Real-World Use Case: AI Supervisor Portal in Power Apps
The final section presents a practical outcome from a real project: a customer contact center needed supervisors to evaluate AI agent responses without accessing the Azure AI Foundry portal. Artem and Katerina built a Power Apps Canvas app called the AI Supervisor Portal that lets supervisors select a predefined business case, send a question, and review the full context: the AI-generated answer, the search queries that were issued, the document chunks that were retrieved, and a human-readable version of the source material.
Supervisors can flag issues and submit feedback directly to the development team from within the app. Voice input and folder selection for scoping the RAG search are also supported.

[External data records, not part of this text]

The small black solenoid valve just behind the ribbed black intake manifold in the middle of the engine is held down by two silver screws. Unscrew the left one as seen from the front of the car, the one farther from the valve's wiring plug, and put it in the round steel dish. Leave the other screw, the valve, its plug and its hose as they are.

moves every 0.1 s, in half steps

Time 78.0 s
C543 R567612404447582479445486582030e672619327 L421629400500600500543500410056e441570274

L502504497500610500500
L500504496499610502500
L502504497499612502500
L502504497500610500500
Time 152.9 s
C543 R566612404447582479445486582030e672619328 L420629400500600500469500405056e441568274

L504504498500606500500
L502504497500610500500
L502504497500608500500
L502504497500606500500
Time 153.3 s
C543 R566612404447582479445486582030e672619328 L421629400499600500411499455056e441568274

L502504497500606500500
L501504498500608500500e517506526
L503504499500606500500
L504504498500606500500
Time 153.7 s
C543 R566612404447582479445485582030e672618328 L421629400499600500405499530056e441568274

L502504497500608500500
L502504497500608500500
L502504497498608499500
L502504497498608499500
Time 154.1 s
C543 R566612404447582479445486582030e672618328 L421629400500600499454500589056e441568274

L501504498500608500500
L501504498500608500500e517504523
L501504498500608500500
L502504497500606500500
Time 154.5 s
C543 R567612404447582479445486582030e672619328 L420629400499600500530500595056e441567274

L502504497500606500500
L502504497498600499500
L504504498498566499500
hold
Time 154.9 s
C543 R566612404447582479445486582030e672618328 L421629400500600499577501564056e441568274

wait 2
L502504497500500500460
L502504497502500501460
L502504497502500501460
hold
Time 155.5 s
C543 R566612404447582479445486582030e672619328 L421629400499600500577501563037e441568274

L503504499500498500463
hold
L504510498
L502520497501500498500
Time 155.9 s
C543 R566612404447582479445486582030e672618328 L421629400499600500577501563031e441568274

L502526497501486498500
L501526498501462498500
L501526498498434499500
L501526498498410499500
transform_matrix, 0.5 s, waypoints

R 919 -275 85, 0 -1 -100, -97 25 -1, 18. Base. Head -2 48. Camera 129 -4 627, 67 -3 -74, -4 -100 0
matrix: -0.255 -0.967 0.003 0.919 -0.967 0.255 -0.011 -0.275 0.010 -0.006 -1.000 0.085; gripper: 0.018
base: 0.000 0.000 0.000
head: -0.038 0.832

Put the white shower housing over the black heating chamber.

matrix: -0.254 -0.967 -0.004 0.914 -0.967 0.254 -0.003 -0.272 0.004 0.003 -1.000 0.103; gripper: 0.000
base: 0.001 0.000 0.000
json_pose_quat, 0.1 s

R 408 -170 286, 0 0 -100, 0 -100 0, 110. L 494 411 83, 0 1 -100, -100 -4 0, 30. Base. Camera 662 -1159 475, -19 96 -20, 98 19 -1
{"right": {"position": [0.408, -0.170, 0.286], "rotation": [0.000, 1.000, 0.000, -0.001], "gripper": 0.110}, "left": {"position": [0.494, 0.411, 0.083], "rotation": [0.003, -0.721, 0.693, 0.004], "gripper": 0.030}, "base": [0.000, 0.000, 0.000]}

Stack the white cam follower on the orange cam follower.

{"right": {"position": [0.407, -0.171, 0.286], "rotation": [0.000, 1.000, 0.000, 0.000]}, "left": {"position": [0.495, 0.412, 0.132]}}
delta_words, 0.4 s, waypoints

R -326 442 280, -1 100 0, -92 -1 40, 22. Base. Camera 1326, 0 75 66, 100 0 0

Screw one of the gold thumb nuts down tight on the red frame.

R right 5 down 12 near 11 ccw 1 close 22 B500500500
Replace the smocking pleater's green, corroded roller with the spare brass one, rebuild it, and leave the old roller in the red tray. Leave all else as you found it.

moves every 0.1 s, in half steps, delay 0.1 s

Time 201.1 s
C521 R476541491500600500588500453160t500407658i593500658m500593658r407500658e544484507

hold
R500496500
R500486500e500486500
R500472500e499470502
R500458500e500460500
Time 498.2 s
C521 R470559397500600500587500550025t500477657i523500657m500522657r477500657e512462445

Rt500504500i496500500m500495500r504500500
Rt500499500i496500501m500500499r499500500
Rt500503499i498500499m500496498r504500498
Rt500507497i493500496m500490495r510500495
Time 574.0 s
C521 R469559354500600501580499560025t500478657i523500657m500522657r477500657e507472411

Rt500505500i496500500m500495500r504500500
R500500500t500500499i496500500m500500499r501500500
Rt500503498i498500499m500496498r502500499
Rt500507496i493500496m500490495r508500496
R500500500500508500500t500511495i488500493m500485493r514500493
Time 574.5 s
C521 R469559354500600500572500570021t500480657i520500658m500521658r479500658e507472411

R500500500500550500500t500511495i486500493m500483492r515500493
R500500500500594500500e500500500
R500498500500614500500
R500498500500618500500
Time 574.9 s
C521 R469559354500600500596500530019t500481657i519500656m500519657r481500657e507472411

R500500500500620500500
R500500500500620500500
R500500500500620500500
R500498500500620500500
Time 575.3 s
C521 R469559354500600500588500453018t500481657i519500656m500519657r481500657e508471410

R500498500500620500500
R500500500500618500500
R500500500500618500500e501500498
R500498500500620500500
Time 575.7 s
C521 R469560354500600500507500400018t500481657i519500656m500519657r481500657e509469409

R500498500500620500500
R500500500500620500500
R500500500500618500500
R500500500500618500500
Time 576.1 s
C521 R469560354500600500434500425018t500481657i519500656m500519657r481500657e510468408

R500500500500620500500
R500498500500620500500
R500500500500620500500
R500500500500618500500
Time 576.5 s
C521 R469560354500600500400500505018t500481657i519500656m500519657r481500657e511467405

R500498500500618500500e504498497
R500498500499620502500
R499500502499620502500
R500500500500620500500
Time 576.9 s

The solution is being submitted to the Microsoft Adoption Sample Solution Gallery as a free, unmanaged template with documentation and prerequisites, so the community can use it as a starting point. Follow Katerina Chernevskaya and Artem Chernevskiy on LinkedIn to be notified when it is available.
Key Takeaways
- Built-in Business Central AI agents cover most scenarios, but custom logic, compliance rules, and external data sources require extending via Azure AI Foundry.
- The Azure AI Foundry Agent Framework is the recommended starting point for no-code and low-code agent development; it supports file search, Code Interpreter, connected agents, and Logic App triggers.
- Use the Code Interpreter action for tabular data (Excel, CSV)—not direct file upload—to get accurate, code-verified numerical analysis.
- Prompt Flow (hub-based project required) gives full pipeline control for RAG scenarios: chunking, indexing, conditional retrieval, and model selection per step.
- Built-in evaluation metrics (groundedness, coherence, fluency, relevance) make it possible to measure—not just assume—that your agent is producing quality responses.
- A custom Power Apps evaluation UI gives business users and supervisors the transparency they need to validate AI output without access to Azure tooling.
This post was drafted with AI assistance based on the webinar transcript and video content.